岩波新書の中国の歴史シリーズ第4巻が出た。
今回は、スパンは、明の時代に絞っているが(前3巻に比べ、極端に短い)、モンゴル民族から、国を取り戻したのもつかの間、内憂外患が続き、混乱の中滅亡し、清の時代に入るところまでを描く。
北との軋轢は、従来と変わらない。そのため、江南発祥の明は、北にも都を設け、人材も北に配そうとするが、南の反発にあい、南北の対立は続く。

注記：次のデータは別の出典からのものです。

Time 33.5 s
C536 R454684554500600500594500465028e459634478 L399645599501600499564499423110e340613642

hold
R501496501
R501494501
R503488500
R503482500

300年近く続いたのだが、室町時代のように、不安定な状況が続くことになった。
それに輪をかけたのが、貿易対策。
貿易により富を得たいが、国防の問題もあり。最初は、朝貢で富の独占を図るが、途中から、江戸時代の日本と同じような鎖国体制とした。しかし、規制はザルで、強いものが富を得る混乱状態となる。倭寇の動きも活発で、琉球、長崎などは、その玄関口になった。
中国側では、福建、広州などの南部が中心。
日本の銀(石見)と、新大陸(メキシコ?)からの銀が大量に流入したことも、富の争いに拍車をかけた。
そこにポルトガルもやってきて、豊臣秀吉が、朝鮮経由で、乗り込んできて、皇帝は、暴君が、続き、ぜいたく三昧で、遊び惚けるというとんでもない状態になっていく。
ベトナムも傘下に収めたが、途中から、冊封に戻した。
国内がままならないのに、勢力を拡大している場合ではなかった。
宗教的には、より儒教的な色彩の強い朱子学から、その反発ともいえる陽明学が勢いを得て、混乱に拍車をかけた。

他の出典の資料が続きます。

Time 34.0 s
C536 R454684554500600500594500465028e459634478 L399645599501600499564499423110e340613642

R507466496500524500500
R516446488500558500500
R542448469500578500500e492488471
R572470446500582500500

そして、ついに、内乱状態となり、最後に満州族の清に倒されてしまう。
内乱時の一群は、ビルマ方面へ、一群は、台湾に逃れて、明の再興をもくろんだが、夢と消えた。
台湾に逃れた人々は、ポルトガルを追い出し、国民党が逃れてくるまで、台湾で主導権を握ってきた様子は、台湾を南から北へ旅行した時に見た。
それにしても、何という混乱。皇帝が悪いのか、参謀が悪いのか、民が悪いのか。
戦いがやめられない中国の特徴が、極端に表れた時代ということかもしれない。
グローバルの波がじわじわ押し寄せていたのに、それへの対応策もなかった。
日本は、明や清の陰で、江戸時代、幕末まで、鎖国できたことが、徳川幕府の安定を続けられた大きな要因なのかもしれない。
まさに島国のメリットを享受できた?
明がこんなにごちゃごちゃだったとは。理解していなかっただけに、面白かった。